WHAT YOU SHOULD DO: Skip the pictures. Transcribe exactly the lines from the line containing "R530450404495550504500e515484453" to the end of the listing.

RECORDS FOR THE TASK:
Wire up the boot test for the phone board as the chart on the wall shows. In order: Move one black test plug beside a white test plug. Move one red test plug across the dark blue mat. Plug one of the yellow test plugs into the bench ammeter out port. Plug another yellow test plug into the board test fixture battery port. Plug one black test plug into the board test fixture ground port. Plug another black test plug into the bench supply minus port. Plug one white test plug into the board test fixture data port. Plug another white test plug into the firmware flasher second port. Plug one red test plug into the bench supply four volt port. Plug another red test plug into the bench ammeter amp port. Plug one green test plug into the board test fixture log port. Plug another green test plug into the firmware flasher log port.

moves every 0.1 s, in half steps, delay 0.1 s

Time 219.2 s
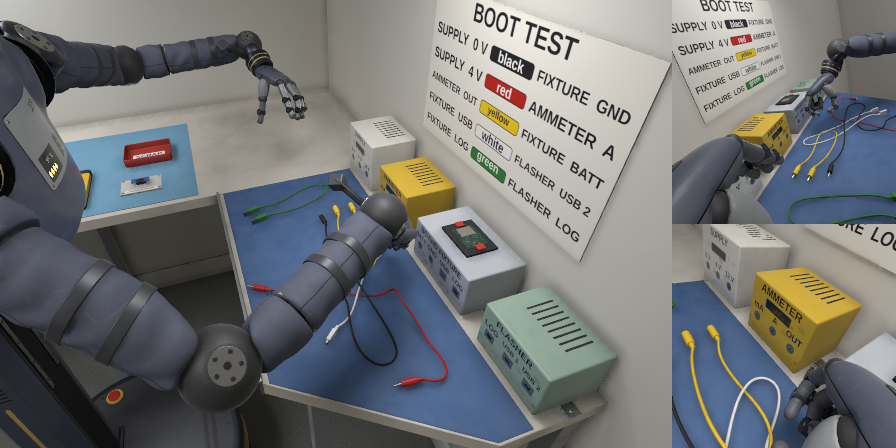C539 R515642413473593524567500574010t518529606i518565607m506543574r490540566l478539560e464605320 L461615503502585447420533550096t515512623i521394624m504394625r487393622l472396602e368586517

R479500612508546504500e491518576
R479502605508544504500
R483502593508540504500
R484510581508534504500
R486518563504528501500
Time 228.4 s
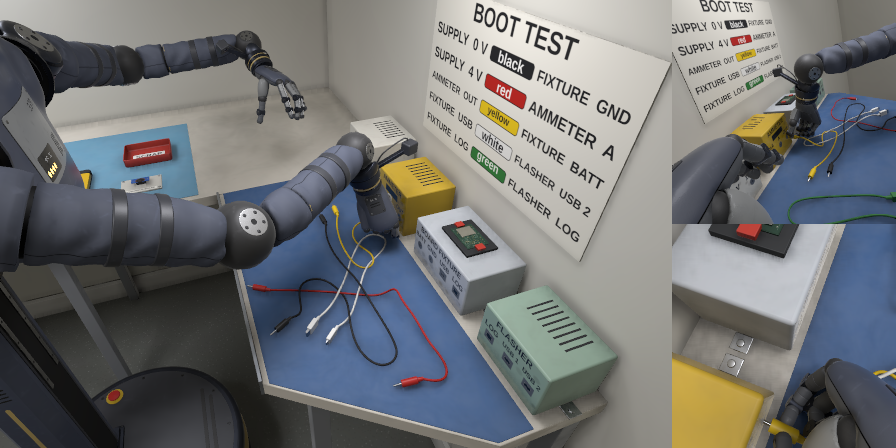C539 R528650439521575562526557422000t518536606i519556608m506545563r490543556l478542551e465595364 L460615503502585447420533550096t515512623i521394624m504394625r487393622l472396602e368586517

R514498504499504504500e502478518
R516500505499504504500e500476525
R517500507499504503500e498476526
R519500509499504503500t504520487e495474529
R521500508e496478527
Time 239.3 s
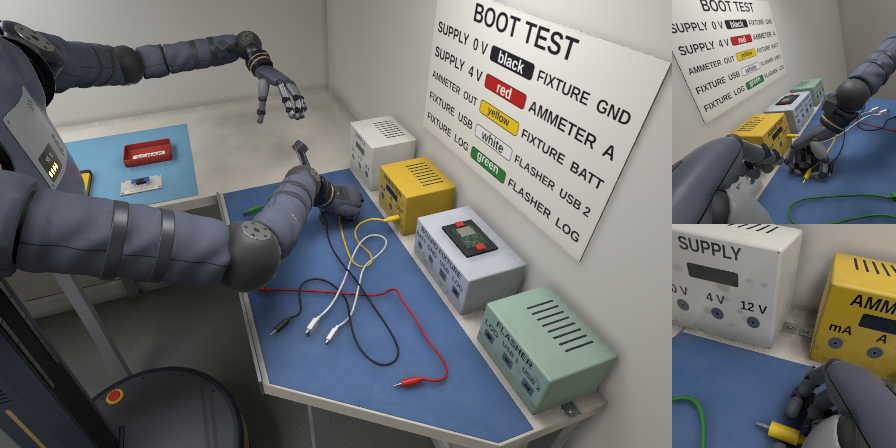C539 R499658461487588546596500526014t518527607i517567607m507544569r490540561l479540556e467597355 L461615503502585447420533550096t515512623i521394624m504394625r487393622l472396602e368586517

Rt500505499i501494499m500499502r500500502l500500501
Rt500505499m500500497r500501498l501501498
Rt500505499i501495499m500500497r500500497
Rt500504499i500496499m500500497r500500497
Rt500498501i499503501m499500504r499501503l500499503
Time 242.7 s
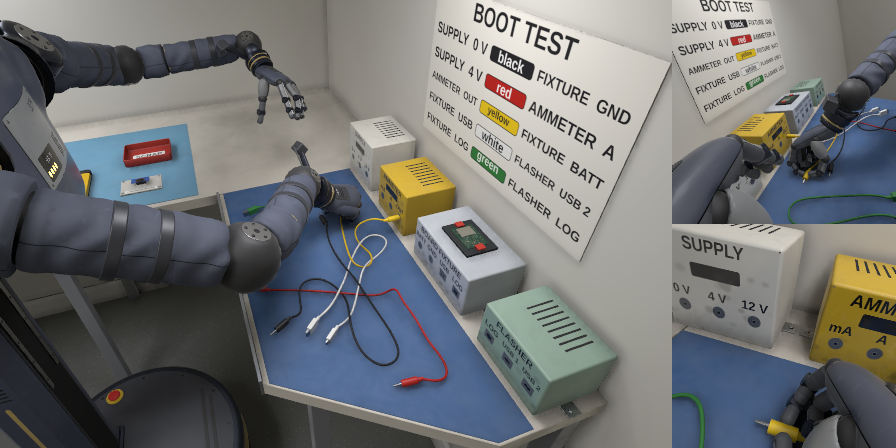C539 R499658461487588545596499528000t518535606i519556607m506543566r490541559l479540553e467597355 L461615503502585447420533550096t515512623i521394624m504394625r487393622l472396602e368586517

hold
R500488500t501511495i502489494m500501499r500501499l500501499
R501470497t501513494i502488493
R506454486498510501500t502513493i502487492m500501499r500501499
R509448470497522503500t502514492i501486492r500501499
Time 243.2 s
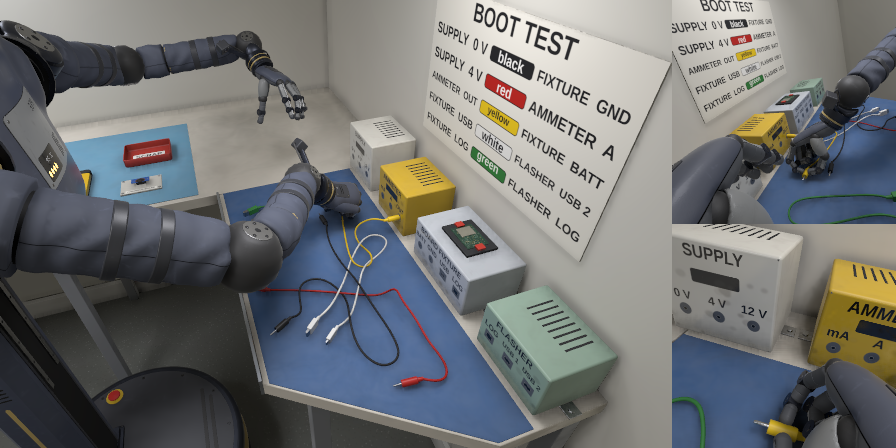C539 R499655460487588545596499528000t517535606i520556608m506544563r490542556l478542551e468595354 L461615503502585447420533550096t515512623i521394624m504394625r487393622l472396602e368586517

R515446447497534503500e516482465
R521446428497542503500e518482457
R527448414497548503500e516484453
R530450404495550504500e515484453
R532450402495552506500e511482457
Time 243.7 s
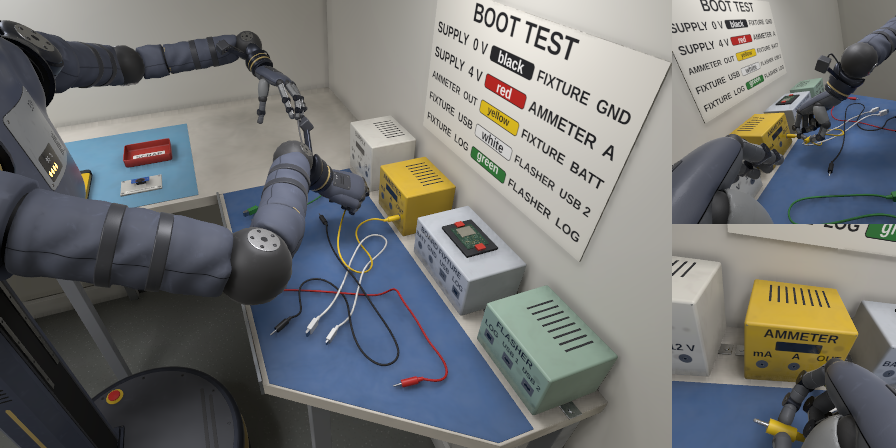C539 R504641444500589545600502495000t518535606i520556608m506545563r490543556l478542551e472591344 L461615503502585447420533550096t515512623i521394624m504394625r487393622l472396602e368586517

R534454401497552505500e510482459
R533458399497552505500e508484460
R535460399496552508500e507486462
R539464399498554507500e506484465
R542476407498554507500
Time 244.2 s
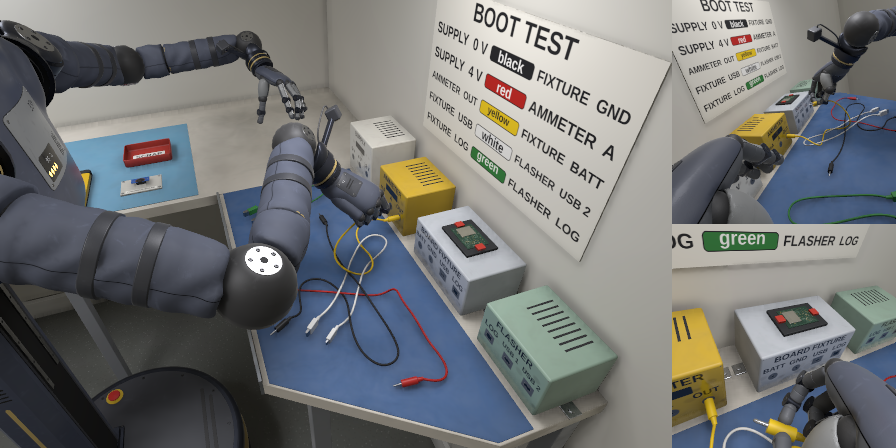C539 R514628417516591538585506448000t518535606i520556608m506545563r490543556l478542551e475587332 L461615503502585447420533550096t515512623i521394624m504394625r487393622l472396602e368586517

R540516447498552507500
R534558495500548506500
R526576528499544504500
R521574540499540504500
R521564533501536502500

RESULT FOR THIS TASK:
R530450404495550504500e515484453
R532450402495552506500e511482457
Time 243.7 s
C539 R504641444500589545600502495000t518535606i520556608m506545563r490543556l478542551e472591344 L461615503502585447420533550096t515512623i521394624m504394625r487393622l472396602e368586517

R534454401497552505500e510482459
R533458399497552505500e508484460
R535460399496552508500e507486462
R539464399498554507500e506484465
R542476407498554507500
Time 244.2 s
C539 R514628417516591538585506448000t518535606i520556608m506545563r490543556l478542551e475587332 L461615503502585447420533550096t515512623i521394624m504394625r487393622l472396602e368586517

R540516447498552507500
R534558495500548506500
R526576528499544504500
R521574540499540504500
R521564533501536502500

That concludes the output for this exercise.